Any high-profile person who talks about their body or diet can help send countless people down the online rabbit holes of #Proana (proanorexia): Numerous studies have found links between media exposure – from social media to magazines – and the development of eating disorders. In early 2022, the NHS announced it was treating a record number of young people for eating disorders.

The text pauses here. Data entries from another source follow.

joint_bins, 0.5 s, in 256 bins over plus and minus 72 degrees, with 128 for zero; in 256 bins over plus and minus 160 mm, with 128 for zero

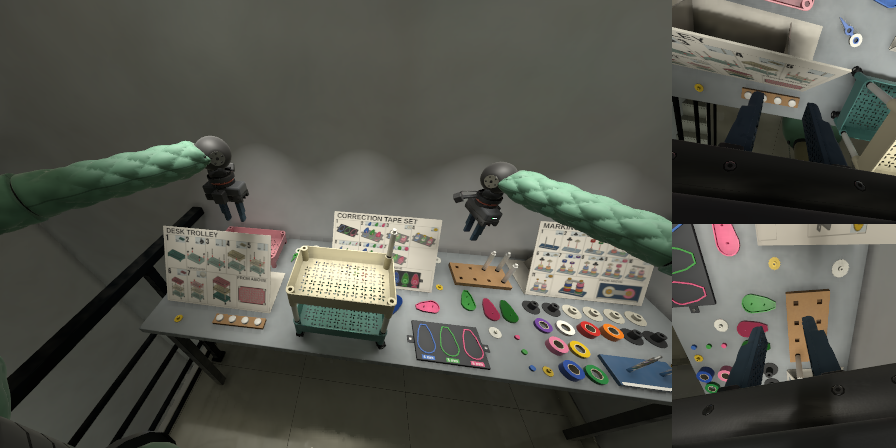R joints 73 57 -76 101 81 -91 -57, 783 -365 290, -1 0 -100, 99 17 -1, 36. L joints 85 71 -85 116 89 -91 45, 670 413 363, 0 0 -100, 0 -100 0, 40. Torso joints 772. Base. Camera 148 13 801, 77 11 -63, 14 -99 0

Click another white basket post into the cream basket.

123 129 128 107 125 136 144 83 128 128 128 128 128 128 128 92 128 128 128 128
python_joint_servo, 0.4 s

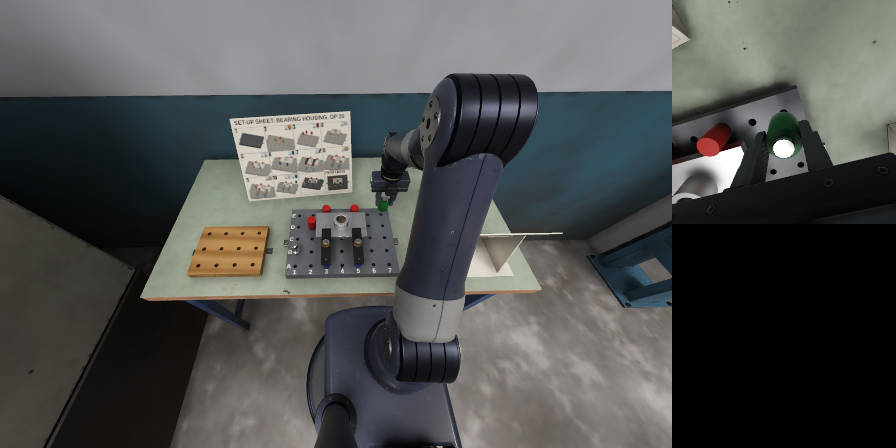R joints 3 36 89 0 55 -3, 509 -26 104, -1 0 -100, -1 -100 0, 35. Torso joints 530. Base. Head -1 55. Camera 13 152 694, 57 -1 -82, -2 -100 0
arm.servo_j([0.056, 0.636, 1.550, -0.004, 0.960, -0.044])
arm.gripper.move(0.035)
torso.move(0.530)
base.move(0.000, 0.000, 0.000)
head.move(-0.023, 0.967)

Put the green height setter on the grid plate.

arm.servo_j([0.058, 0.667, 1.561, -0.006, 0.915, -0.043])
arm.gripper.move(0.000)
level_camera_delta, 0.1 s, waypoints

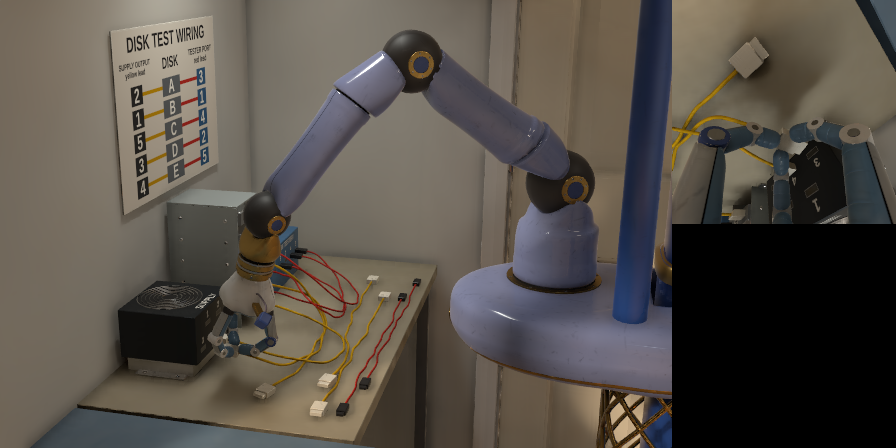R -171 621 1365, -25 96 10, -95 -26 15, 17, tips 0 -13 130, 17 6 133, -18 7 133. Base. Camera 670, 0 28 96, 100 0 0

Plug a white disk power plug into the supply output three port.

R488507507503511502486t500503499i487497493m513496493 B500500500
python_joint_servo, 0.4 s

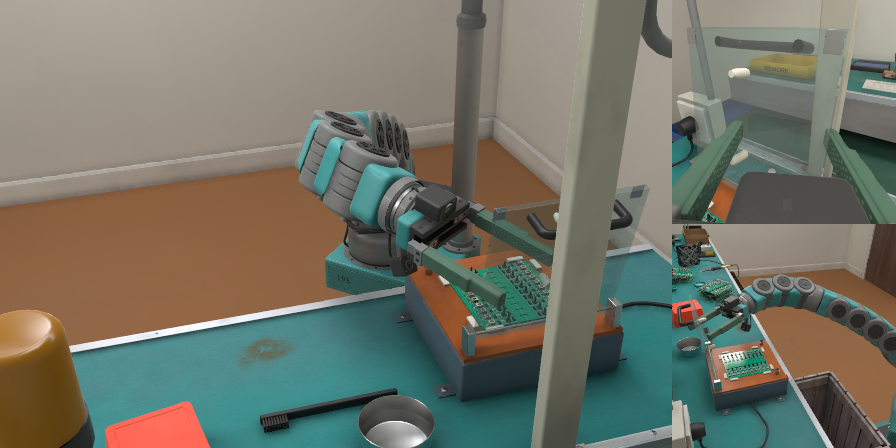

For older millennials and Gen Xers who witnessed the Y2K “shrink me skinny” mania firsthand as kids and teens in the 90s and early 2000s – their attitude feels both dated and like an instant time machine from 20 years ago at. This was an era of protruding hips, jagged collarbones, and miniskirts served with a thigh gap. Magazines drew circles of shame around the cellulite of female celebrities. It was miserable.
For many people, including Paltrow, the notion of size zero never completely went away. It hid in plain sight and held hands with health: #strongnotskinny, veganism, obsessive Pilates or distance running. There have been hints of taller models walking the runways in recent years, but they are still considered uncommon to the point of tokenism, particularly when designers who used plus-size models did not have plus-size clothing for actual customers to purchase create.
Paltrow’s bone broth regimen is regressive and harmful, but it’s also a reminder that women aren’t allowed to just exist as they are. We must always strive for improvement, through detox, nutrition, or wellness. We always have to be a problem that needs a solution – because that’s where money is. Women who feel like shit in their own skin are lucrative. Unattainable ideals of beauty are an evergreen cash cow. Like it or not, Paltrow, who owns a large piece of Goop worth $250 million, is a part of this issue.
No doubt Paltrow fans have and will support her, saying things like, “It’s not about being skinny, it’s about feeling good…” which is the standard response for anyone in the wellness space when blaming will promote eating disorders.
But it’s just not good enough. We are destined to be a developed and progressive society, and yet we still seem to accept that women embrace starvation in the name of well-being. How sad and unhealthy is that?